Conditions for limestone pavements are created when an advancing glacier scrapes away overburden and exposes horizontally-bedded limestone, with subsequent glacial retreat leaving behind a flat, bare surface. Limestone is slightly soluble in water and especially in acid rain, so corrosive drainage along joints and cracks in the limestone can produce slabs called "clints" isolated by deep fissures called "grikes" or "grykes". If the grykes are fairly straight and the clints are uniform in size, the resemblance to man-made paving stones is striking, but often they are less regular.
Malham Cove is a natural limestone formation 1 km north of the village of Malham. A well-known beauty spot, it is a large, curved limestone cliff at the head of a valley, with a fine area of limestone pavement at the top.
Originally, a large waterfall flowed over the cove as a glacier melted above it. The remnant of a stream which once fell over the cliff now flows out of the lake of Malham Tarn, on the moors 2 km north of the cove. That stream now disappears underground at the aptly named 'Water Sinks', 1.5 kilometres before its valley reaches the top of the cove. A stream of a similar size (Malham Beck) emerges from a cave at the bottom of the cove. It used to be assumed that the two streams were one and the same. However, experiments with dyes have now shown that two separate streams go underground at different locations, cross paths without mixing behind the cliff, and re-emerge a couple of kilometres apart.
The lip of the cove has been more heavily eroded than the sides, creating a curved shape. A colossal amount of water used to flow over this waterfall, which measures 80 m high and over 300 m wide. Nowadays the underlying cave systems have a large enough capacity to swallow any flood waters before it reaches the fall.

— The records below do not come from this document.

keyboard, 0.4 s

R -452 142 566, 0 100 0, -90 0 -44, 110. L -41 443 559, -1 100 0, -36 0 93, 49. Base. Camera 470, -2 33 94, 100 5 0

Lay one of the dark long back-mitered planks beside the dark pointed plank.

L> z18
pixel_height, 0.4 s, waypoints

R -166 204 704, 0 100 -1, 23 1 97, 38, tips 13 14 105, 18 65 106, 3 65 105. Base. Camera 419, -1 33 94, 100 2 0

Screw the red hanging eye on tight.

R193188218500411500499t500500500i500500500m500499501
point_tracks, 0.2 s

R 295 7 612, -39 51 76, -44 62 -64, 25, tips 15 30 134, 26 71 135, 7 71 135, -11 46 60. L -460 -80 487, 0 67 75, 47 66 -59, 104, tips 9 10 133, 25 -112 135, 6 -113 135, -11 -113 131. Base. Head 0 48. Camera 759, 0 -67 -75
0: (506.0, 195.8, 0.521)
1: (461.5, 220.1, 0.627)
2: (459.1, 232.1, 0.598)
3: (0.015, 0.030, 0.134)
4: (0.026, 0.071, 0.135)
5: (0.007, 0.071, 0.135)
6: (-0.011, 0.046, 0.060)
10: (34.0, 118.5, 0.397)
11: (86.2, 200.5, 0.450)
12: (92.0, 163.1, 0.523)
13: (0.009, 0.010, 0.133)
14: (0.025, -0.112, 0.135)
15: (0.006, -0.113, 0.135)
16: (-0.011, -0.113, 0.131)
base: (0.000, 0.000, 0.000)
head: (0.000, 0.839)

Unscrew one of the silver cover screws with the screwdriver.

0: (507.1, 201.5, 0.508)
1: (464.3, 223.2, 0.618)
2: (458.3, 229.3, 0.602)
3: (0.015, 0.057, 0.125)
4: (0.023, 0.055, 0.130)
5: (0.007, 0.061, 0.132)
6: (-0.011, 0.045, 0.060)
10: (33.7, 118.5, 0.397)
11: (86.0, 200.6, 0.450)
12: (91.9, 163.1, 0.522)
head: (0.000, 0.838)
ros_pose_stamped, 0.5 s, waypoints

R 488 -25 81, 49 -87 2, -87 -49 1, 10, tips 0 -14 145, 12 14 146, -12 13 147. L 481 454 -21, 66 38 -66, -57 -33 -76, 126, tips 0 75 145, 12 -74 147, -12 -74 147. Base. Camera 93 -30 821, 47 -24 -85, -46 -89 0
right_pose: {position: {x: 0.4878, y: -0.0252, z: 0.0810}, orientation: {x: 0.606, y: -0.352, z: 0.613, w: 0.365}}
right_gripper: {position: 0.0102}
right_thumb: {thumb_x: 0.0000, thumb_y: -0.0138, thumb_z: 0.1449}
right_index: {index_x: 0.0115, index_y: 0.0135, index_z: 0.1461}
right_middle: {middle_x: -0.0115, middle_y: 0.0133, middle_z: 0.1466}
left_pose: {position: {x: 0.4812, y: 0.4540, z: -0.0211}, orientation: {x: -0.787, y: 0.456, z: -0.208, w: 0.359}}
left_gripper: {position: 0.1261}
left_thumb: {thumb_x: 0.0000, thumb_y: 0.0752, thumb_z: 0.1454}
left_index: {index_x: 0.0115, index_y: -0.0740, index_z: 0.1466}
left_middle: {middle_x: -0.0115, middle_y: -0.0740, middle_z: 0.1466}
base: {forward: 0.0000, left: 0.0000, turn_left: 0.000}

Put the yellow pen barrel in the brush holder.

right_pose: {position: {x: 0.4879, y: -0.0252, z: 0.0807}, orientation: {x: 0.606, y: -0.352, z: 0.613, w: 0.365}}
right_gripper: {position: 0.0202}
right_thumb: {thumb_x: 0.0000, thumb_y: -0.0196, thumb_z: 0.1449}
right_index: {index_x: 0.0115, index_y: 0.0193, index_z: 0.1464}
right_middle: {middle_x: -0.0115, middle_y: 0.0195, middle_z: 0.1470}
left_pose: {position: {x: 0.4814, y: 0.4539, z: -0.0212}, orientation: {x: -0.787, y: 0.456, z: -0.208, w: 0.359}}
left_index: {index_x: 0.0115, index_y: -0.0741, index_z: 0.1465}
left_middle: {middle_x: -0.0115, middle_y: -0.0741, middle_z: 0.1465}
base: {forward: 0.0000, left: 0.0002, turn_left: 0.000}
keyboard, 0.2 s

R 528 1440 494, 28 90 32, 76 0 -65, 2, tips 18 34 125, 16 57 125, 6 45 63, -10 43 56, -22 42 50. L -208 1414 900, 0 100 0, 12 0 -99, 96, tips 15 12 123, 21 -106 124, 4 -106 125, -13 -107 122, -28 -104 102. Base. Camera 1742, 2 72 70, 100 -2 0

The valley was formed at the end of the last ice age when the ground was frozen. The frozen ground meant that meltwater from the melting ice sheet formed a large river flowing over the surface, eroding the valley that we see today. The water from this river flowed over Malham Cove to form a huge waterfall. When the climate warmed around 12,000 years ago the ground thawed and the river in the valley disappeared underground leaving the valley dry as we see it today.